O que quer que o homem tivesse para dizer nunca se ouviu. Porque ele abriu a boca e dela saiu apenas uma meia dose de fôlego, pôs-se vermelho e caiu de borco. Por dentro houvera debandada, como um tropel de cavalos assustados, agora estava tudo parado. Era dia sem vento, já não saía nem entrava pela boca que engolia terra, sem engolir nada. Olhos abertos, mas se viam era para longe, para além das cortinas pesadas na extremidade aterradora do mundo. Tal como o que o homem tinha para dizer e não disse, também isso jamais se saberia, a voz acabara‑se e acabara-se o homem.

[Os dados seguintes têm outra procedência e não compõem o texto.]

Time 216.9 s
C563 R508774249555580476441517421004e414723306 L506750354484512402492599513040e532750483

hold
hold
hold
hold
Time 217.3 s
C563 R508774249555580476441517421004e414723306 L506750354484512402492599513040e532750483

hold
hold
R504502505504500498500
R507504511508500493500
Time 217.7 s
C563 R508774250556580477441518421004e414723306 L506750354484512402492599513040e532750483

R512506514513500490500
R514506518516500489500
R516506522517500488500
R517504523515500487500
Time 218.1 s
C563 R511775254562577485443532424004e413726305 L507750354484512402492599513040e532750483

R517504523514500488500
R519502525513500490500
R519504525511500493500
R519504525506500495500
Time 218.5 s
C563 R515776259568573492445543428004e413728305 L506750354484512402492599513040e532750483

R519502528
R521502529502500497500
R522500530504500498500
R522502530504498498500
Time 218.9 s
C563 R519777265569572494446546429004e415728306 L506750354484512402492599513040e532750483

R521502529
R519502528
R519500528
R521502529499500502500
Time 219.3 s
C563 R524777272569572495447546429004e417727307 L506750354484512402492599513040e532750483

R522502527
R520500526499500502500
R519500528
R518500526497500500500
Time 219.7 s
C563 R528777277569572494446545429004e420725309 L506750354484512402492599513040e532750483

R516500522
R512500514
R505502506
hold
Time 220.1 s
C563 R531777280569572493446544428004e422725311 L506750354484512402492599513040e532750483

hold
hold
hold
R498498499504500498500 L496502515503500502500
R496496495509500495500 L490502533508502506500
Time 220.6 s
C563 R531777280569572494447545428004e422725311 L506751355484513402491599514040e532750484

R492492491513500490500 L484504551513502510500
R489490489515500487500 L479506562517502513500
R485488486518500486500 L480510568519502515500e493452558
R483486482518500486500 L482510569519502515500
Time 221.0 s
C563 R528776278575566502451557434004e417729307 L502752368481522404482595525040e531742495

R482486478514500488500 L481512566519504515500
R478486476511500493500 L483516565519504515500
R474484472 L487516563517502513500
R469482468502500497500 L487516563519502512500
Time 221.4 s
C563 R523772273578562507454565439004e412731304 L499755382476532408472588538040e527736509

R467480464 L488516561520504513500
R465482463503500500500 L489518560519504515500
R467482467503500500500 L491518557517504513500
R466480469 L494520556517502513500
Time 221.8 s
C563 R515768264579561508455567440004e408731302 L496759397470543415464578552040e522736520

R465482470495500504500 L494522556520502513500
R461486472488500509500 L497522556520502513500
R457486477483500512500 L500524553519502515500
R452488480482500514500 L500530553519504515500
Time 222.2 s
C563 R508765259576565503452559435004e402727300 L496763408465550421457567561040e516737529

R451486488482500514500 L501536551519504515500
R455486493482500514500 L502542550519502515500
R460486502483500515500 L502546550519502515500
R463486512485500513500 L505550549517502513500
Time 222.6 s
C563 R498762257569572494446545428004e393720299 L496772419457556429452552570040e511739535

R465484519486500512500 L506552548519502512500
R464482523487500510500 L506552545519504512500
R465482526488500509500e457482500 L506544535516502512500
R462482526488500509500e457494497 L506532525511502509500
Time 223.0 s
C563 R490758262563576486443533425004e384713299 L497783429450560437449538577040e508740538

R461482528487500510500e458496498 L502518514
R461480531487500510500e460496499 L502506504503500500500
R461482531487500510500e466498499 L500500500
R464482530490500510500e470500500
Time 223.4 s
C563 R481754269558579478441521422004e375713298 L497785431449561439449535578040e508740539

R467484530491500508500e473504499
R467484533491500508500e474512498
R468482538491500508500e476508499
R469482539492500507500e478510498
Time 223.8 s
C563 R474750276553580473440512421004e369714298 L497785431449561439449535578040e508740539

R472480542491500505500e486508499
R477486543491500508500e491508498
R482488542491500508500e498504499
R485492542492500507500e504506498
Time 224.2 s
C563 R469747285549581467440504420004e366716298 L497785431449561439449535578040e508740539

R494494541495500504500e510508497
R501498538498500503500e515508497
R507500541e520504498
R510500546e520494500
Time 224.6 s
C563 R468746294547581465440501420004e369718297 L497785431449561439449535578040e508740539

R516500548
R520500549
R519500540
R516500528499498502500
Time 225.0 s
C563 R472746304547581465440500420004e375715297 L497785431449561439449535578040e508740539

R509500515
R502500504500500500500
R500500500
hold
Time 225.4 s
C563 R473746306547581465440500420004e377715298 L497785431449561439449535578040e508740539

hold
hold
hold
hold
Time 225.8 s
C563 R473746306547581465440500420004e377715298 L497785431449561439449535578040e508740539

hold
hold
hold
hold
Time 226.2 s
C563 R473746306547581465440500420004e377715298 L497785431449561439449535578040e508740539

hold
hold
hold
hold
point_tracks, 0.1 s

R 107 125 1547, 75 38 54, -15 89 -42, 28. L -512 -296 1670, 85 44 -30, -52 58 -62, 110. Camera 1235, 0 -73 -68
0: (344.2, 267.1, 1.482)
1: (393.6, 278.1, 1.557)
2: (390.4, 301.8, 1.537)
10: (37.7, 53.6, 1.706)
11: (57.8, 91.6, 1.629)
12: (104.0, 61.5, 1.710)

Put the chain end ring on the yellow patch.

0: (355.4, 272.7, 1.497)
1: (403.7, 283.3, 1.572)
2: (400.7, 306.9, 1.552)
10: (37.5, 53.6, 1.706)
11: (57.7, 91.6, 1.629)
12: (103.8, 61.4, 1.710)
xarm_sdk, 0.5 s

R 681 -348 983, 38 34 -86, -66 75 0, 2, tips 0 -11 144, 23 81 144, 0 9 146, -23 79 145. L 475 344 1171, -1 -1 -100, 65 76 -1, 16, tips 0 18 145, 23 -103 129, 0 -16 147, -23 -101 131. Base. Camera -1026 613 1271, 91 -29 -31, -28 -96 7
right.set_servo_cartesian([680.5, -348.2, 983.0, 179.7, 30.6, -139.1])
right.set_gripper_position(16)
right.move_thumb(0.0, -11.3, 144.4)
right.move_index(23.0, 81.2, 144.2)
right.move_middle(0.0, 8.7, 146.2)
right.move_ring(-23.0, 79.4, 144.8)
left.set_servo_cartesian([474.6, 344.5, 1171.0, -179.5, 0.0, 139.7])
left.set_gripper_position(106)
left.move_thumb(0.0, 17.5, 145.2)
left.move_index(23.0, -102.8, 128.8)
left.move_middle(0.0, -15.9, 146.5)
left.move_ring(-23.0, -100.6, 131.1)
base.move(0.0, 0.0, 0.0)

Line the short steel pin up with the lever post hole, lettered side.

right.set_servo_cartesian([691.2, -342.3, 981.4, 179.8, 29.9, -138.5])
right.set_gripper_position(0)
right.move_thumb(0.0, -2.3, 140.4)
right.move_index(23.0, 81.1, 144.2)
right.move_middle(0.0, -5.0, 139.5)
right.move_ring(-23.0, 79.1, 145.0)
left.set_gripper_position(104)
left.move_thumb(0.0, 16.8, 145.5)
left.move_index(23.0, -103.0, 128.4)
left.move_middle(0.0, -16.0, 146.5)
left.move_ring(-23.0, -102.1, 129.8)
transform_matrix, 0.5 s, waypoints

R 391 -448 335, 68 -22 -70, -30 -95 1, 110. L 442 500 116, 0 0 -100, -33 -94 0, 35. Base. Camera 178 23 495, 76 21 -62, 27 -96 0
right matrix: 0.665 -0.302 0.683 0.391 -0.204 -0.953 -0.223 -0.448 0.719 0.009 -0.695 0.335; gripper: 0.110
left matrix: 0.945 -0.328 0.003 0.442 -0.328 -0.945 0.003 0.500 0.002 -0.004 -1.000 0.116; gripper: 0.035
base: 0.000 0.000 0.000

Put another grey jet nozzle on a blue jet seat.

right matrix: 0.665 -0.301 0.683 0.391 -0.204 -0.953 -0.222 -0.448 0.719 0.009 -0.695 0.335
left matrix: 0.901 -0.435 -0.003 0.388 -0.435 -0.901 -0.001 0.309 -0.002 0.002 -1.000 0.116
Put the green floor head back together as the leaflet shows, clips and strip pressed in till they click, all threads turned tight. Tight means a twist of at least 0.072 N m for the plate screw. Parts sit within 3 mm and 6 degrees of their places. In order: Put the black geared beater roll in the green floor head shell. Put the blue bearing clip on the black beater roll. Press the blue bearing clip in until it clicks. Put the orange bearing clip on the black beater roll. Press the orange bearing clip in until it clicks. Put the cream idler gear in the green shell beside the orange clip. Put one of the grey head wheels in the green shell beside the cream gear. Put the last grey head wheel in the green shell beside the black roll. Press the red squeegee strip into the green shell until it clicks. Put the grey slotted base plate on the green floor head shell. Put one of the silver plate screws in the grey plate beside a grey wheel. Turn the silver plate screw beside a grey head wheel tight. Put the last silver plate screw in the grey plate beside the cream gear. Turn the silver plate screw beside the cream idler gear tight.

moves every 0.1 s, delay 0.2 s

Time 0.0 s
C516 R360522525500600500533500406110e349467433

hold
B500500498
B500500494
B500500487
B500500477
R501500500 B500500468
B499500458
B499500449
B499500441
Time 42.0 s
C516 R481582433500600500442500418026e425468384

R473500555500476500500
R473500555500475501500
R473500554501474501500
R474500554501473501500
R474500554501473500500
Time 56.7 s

Em seu redor, as respirações tinham-se espantado um instante, e agora moviam-se braços e pernas num socorro desnecessário. Daí a pouco gemeriam sirenes, para nada. Só levariam casca de homem. Os que esperavam para ouvi-lo, ao homem das palavras, olhavam agora em volta à procura de quem lhe descobrisse a última letra ainda dentro da boca, e pudesse com ela formar a palavra seguinte, e prosseguir onde ele se detivera. Ao homem levavam-no as sirenes. Mas não havia ninguém capaz de ver letras invísiveis, menos ainda de inventá-las, todos tinham ouvidos grandes e bocas pequenas, e olhos nenhuns para essas coisas.